Equifax, which is one of the three largest credit-reporting firms in the United States, has been ordered to pay a fine of up to $700 million in order to settle a series of state and federal investigations into the massive data breach of 2017 that had exposed the personal and the financial data of nearly 150 Americans that accounts to almost half the country. As per the official announcement by the U.S. Federal Trade Commission (FTC) today, it has been coming to notice that Equifax has agreed to pay some of the fine (at least $575 million), but this has been confirmed that the penalty could go up to $700 ,million depending upon the amount of compensation people claim.
It has been stated that up to $425 million of the fines will go to a fund that will provide credit monitoring services to the affected customers and compensate anyone who bought such services from the company and as well as paid the other related expenses as a result of the breach. The remaining $175 million and $100 million will go to the civil penalties across 50 states and to the Consumer Financial Protection Bureau (CFPB), respectively.

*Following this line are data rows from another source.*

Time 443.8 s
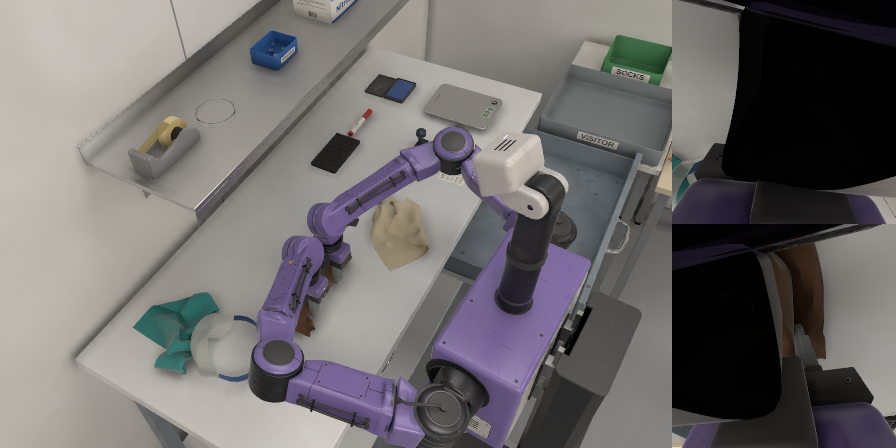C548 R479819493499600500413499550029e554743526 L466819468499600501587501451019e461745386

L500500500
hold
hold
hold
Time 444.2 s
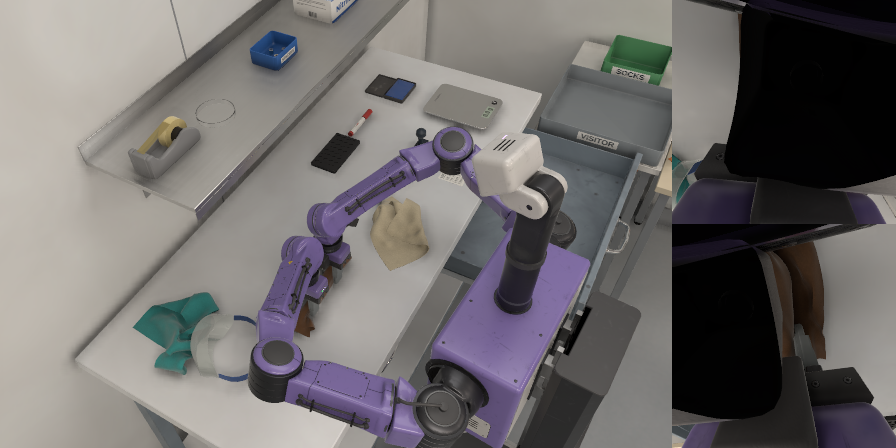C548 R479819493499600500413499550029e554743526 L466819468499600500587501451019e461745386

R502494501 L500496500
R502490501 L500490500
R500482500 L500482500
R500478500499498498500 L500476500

Apart from the penalty, Equifax has also been ordered to provide all the American Consumers with six free credit reports each year for seven long years along with the one free annual credit report and will be starting from January 2020.

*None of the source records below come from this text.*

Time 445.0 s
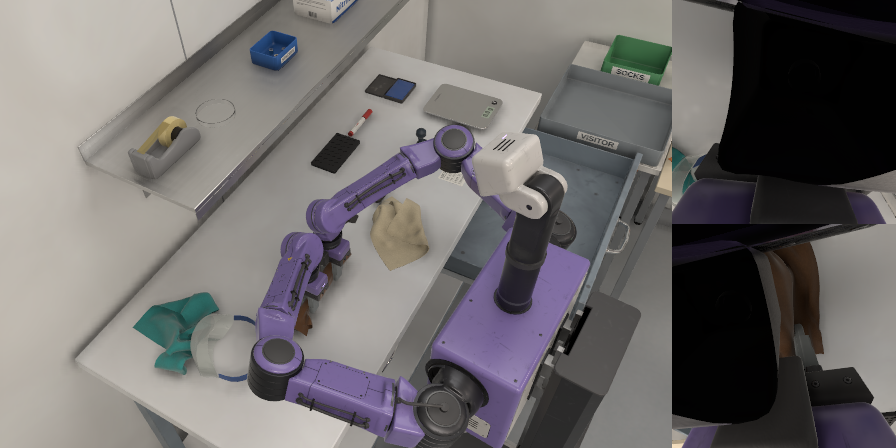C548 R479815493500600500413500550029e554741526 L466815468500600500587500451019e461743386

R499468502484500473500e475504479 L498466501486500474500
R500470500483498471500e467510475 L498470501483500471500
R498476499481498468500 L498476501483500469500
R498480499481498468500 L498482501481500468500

In September of 2017, Equifax has suffered a massive data breach that has permitted the hackers to steal personal information that includes names, birth dates, social security numbers, addresses and also in some cases, driver’s license numbers of nearly 147 million people. The breach that has been called one of the worst in American history, occurred due to the failure of the company Equifax in the bid to patch critical security vulnerability in its systems, it was made aware of in March the same year.

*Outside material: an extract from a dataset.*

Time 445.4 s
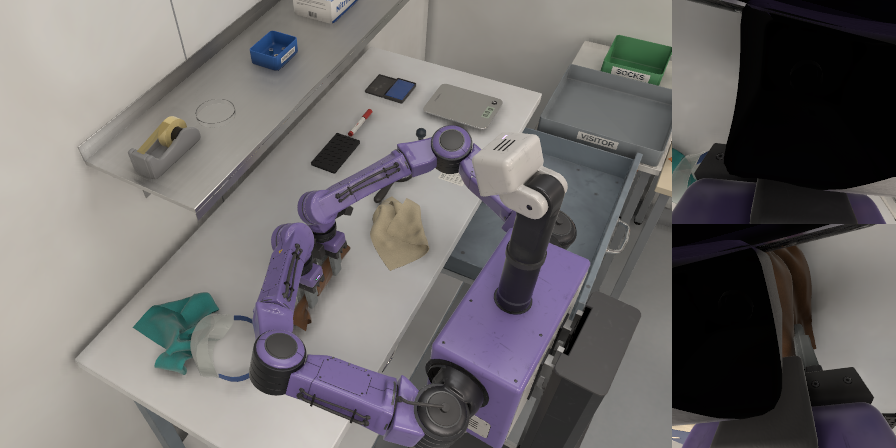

As a matter of fact, Equifax did not even realize its unpatched database until July 2017, when the security team of the company detected suspicious traffic on its network. An investigation on the same has revealed that multiple hackers have managed to exploit the vulnerability to gain entry to the network of Equifax. Attaining access to the network of Equifax has permitted the hackers to access an unsecured file that included administrative credentials stored in the plain text that eventually let them gain access to consumers’ personal data and also operate undetected on the network off Equifax for a month.
The FTC has set up a dedicated page on its website in order to provide information to customers who want to make a claim against Equifax. Even, the commission has set up a dedicated email – Equifax@ftc.gov – encouraging Equifax employees to mail FTC whether they believe the company is failing to adhere to its data security promises. In the past year, the UK’s Information Commissioner’s Office (ICO) has also fined Equifax with £500,000 (over $622,000)—that’s the maximum fine allowed by the UK’s Data Protection Act 1998—for the 2017 data breach.